The Italian parliament lost its most raucous performer, and Silvio Berlusconi a close though cantankerous ally, when Umberto Bossi announced his resignation yesterday.
Mr Bossi, founder of the separatist Northern League and as Minister for Reforms in Mr Berlusconi's cabinet a tireless advocate of devolution, suffered a devastating stroke in March and is still in hospital.
But a brief radio message to his supporters six weeks ago indicated that he is still fully compos mentis. He is pulling out of Roman politics to take up a seat in the European Parliament in Strasbourg.

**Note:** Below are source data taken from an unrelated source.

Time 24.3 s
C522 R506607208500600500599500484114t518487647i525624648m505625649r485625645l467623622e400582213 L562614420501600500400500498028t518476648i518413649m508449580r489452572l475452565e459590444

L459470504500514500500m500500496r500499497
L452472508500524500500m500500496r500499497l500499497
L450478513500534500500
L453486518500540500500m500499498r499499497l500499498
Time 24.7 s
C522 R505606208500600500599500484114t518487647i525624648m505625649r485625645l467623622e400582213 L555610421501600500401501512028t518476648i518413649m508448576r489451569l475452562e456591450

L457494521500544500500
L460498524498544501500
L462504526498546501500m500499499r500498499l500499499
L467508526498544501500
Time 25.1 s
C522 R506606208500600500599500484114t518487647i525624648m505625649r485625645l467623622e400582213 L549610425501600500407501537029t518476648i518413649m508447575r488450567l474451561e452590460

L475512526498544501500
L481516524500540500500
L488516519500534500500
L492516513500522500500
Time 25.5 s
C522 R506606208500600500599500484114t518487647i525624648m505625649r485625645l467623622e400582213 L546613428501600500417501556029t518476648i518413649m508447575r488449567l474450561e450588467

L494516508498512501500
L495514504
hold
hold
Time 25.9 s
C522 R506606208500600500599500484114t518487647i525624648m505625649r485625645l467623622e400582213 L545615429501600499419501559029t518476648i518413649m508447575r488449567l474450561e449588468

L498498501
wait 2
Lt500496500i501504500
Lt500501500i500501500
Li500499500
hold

He will remain leader of the party he founded, and it is reported that one of his lieutenants, Roberto Calderoli, the League's whip in the Senate, will take over his cabinet post.

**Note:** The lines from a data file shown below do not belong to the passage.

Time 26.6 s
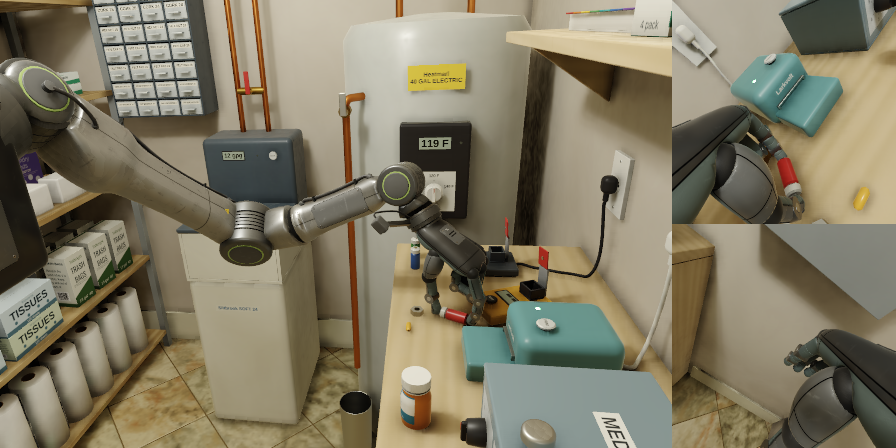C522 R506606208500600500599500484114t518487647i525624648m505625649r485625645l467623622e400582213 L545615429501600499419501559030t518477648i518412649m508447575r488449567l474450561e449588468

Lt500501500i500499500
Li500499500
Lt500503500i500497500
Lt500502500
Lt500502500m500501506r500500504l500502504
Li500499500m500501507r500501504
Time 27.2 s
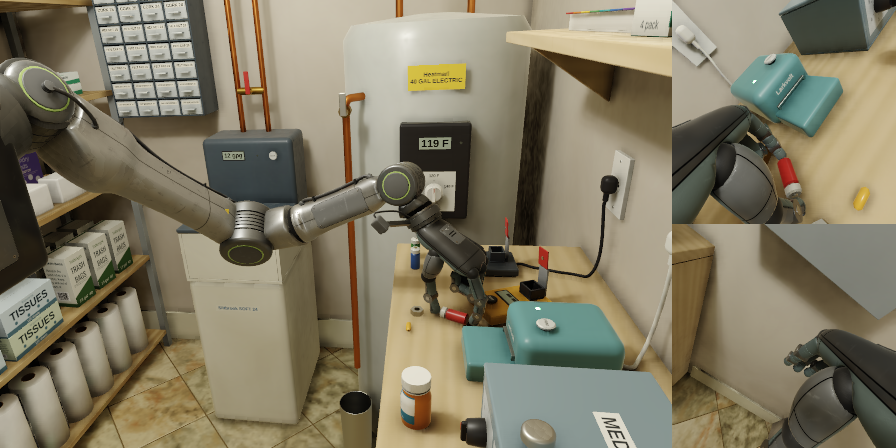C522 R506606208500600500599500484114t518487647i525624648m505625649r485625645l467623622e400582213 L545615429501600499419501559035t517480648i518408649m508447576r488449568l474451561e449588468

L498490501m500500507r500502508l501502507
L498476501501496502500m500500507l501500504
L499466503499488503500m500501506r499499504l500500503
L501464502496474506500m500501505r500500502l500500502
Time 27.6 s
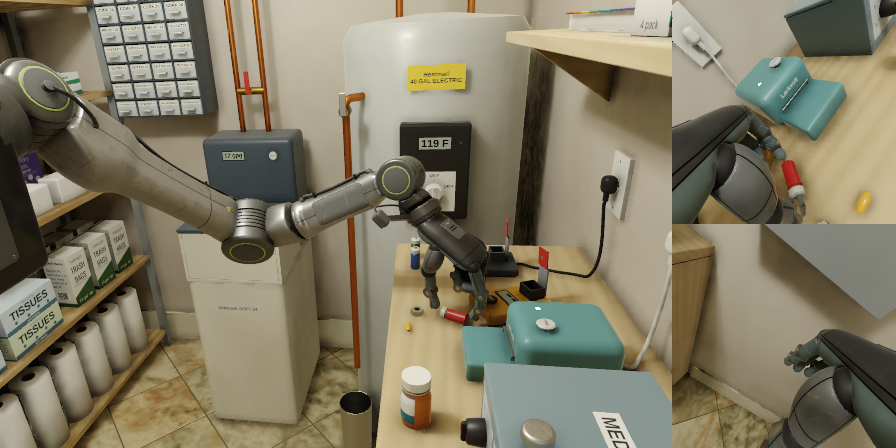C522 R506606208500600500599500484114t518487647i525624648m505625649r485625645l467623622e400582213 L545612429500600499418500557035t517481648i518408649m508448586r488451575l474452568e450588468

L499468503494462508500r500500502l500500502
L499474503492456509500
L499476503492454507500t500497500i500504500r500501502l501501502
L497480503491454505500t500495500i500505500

But Montecitorio, the seat of the Italian parliament, will see him no more, and the expressions of relief and delight, though discreet, will be widespread. Mr Bossi, now 62, entered parliament for the first time as a senator in 1987.
The slogan of his party was "Roma Ladrona", "Big Thief Rome", and he was a one-man barbarian invasion, aiming to tear down what he saw as the cosy and corrupt fabric of Rome-dominated politics and free his countrymen in the hard-working, hard-done-by north to fulfil their potential.

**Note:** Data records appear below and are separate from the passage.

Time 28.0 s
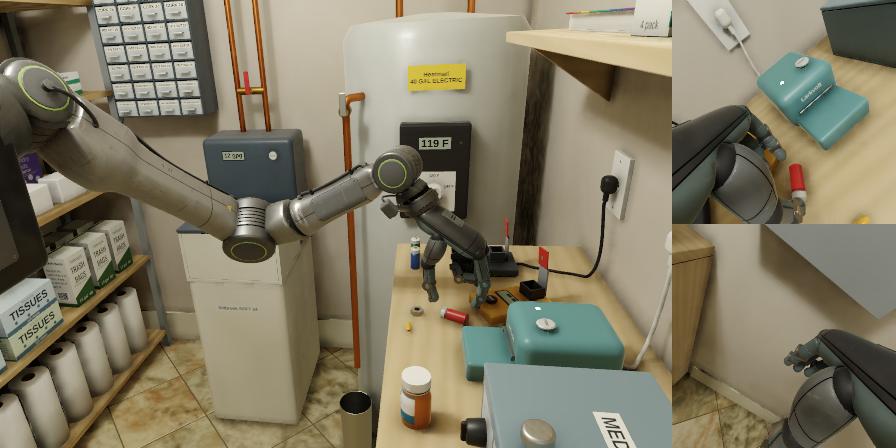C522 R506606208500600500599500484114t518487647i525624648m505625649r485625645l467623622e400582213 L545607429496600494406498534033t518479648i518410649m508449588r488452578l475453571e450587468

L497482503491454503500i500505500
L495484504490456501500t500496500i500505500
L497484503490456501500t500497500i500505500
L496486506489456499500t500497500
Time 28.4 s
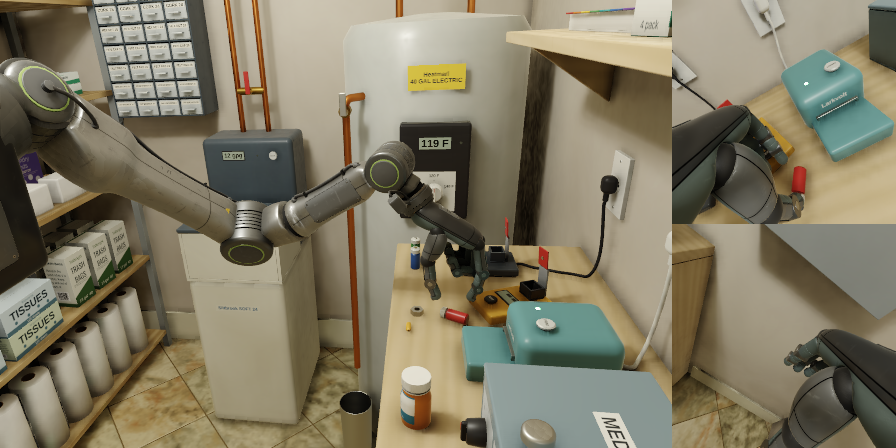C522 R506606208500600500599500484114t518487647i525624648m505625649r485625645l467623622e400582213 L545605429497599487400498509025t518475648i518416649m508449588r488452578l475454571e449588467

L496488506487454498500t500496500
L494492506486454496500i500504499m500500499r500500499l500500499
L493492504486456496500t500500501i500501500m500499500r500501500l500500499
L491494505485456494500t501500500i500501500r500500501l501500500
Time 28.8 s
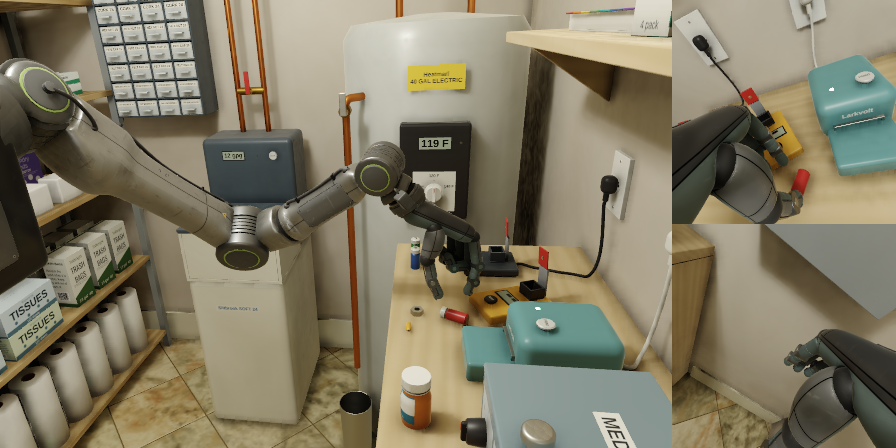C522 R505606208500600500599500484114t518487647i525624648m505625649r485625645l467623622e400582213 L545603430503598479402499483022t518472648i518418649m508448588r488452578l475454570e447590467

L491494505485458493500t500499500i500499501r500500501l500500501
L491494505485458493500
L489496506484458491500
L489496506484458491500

Mr Berlusconi's position has weakened palpably following the lacklustre showing of his party, Forza Italia, in European and regional elections held last month. Coalition allies that fared relatively better have been sharpening their knives and putting pressure on him to change his policies.
The one concrete result - before Mr Bossi's departure - was the forced resignation of Mr Berlusconi's Finance Minister, Giulio Tremonti, two weeks ago. The coalition wrangling would undoubtedly have been a lot livelier if Mr Bossi had been around to fight his corner. Instead he had to watch impotently from his hospital bed while his friend and ally Mr Tremonti was sent packing.
But it is far from clear that the end of Mr Berlusconi is nigh. His finance minister was replaced by Domenico Siniscalco, a man described as Mr Tremonti's "photocopy". The new Reforms Minister will likewise be a photocopy of Mr Bossi.